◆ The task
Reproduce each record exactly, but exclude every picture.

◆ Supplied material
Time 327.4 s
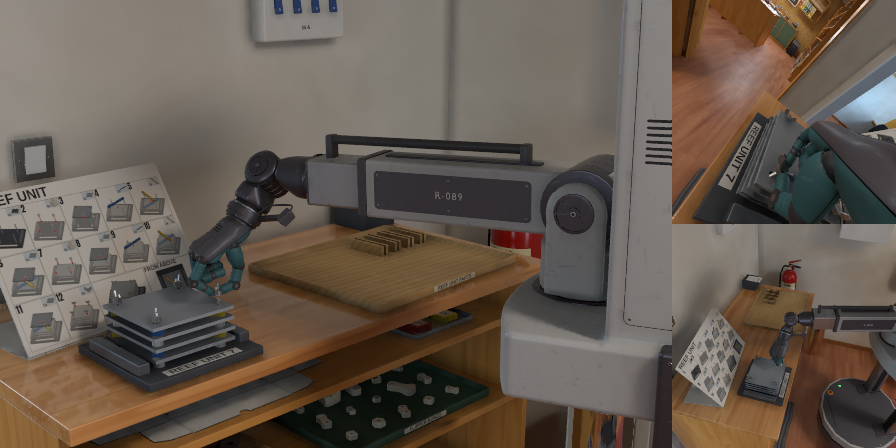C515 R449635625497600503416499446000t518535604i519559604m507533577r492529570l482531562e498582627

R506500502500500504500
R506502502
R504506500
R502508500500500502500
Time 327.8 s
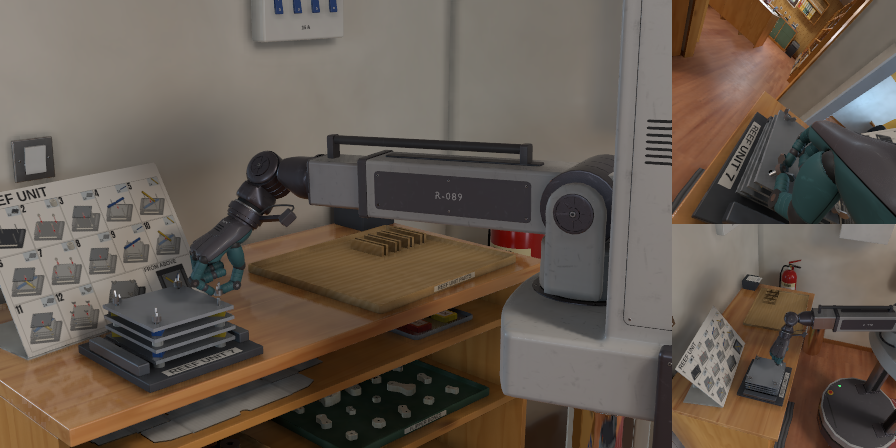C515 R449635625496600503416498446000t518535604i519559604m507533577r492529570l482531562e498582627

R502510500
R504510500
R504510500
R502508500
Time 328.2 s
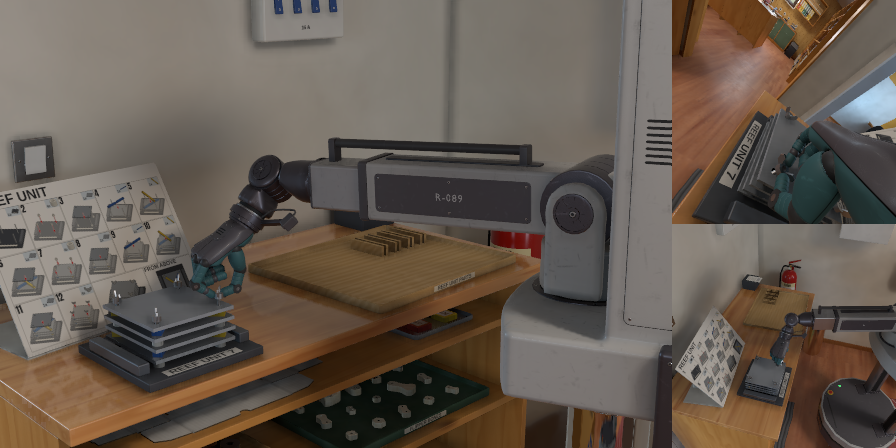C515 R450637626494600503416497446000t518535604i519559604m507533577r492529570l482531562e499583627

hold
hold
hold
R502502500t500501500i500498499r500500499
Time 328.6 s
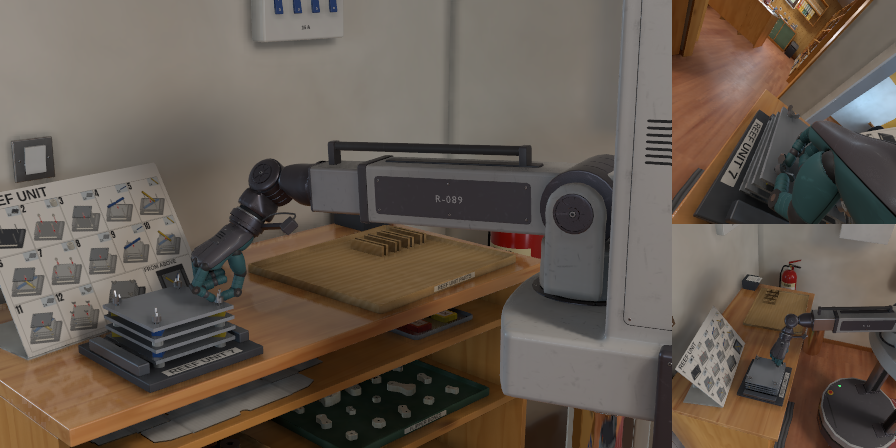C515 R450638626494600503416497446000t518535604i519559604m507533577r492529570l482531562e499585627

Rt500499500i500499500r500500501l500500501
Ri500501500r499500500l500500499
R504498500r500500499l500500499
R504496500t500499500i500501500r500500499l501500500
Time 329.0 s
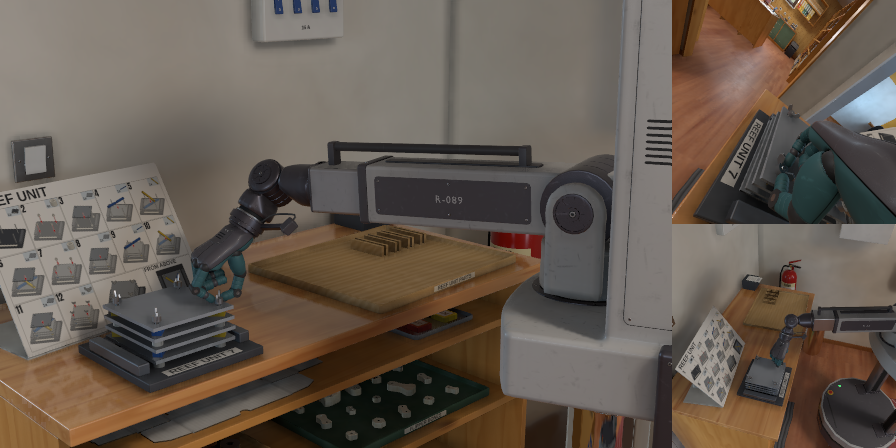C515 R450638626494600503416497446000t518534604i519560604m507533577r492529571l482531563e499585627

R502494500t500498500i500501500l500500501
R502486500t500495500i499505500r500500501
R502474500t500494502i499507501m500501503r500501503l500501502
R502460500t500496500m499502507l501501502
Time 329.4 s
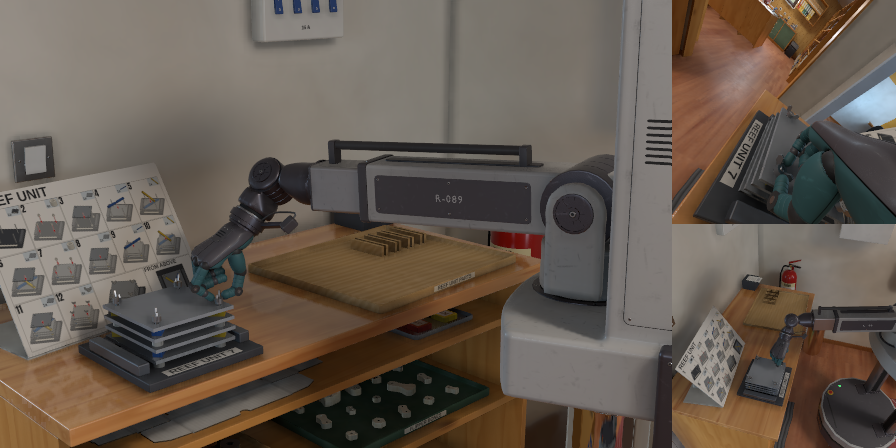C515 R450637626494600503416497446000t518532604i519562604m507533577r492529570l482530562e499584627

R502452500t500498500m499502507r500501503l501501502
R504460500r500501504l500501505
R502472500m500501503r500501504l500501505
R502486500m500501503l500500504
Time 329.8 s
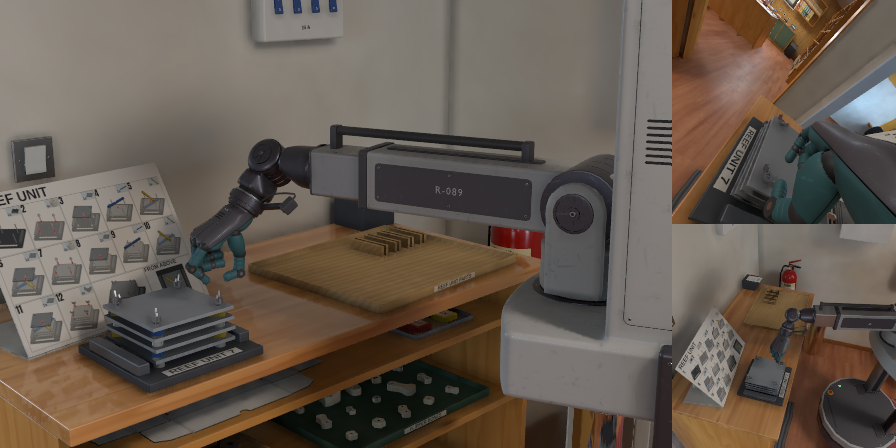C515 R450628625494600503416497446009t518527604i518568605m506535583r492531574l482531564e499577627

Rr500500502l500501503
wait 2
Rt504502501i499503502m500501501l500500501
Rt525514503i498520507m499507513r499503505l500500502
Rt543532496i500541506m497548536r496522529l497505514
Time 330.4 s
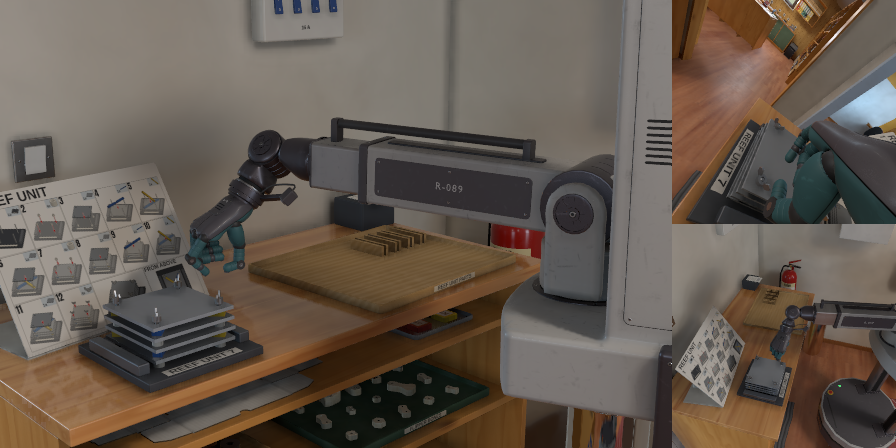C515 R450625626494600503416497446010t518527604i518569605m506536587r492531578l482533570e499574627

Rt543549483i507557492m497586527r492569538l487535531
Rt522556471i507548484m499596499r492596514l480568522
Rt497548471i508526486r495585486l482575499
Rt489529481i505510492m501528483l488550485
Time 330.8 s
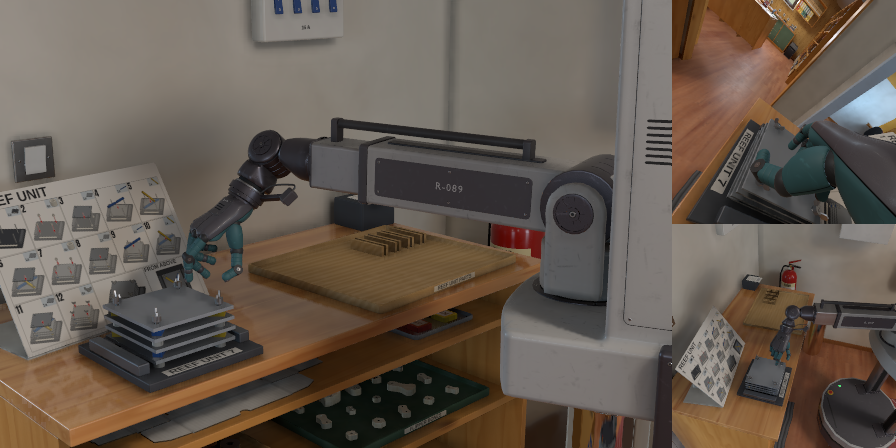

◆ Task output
Time 327.4 s
C515 R449635625497600503416499446000t518535604i519559604m507533577r492529570l482531562e498582627

R506500502500500504500
R506502502
R504506500
R502508500500500502500
Time 327.8 s
C515 R449635625496600503416498446000t518535604i519559604m507533577r492529570l482531562e498582627

R502510500
R504510500
R504510500
R502508500
Time 328.2 s
C515 R450637626494600503416497446000t518535604i519559604m507533577r492529570l482531562e499583627

hold
hold
hold
R502502500t500501500i500498499r500500499
Time 328.6 s
C515 R450638626494600503416497446000t518535604i519559604m507533577r492529570l482531562e499585627

Rt500499500i500499500r500500501l500500501
Ri500501500r499500500l500500499
R504498500r500500499l500500499
R504496500t500499500i500501500r500500499l501500500
Time 329.0 s
C515 R450638626494600503416497446000t518534604i519560604m507533577r492529571l482531563e499585627

R502494500t500498500i500501500l500500501
R502486500t500495500i499505500r500500501
R502474500t500494502i499507501m500501503r500501503l500501502
R502460500t500496500m499502507l501501502
Time 329.4 s
C515 R450637626494600503416497446000t518532604i519562604m507533577r492529570l482530562e499584627

R502452500t500498500m499502507r500501503l501501502
R504460500r500501504l500501505
R502472500m500501503r500501504l500501505
R502486500m500501503l500500504
Time 329.8 s
C515 R450628625494600503416497446009t518527604i518568605m506535583r492531574l482531564e499577627

Rr500500502l500501503
wait 2
Rt504502501i499503502m500501501l500500501
Rt525514503i498520507m499507513r499503505l500500502
Rt543532496i500541506m497548536r496522529l497505514
Time 330.4 s
C515 R450625626494600503416497446010t518527604i518569605m506536587r492531578l482533570e499574627

Rt543549483i507557492m497586527r492569538l487535531
Rt522556471i507548484m499596499r492596514l480568522
Rt497548471i508526486r495585486l482575499
Rt489529481i505510492m501528483l488550485
Time 330.8 s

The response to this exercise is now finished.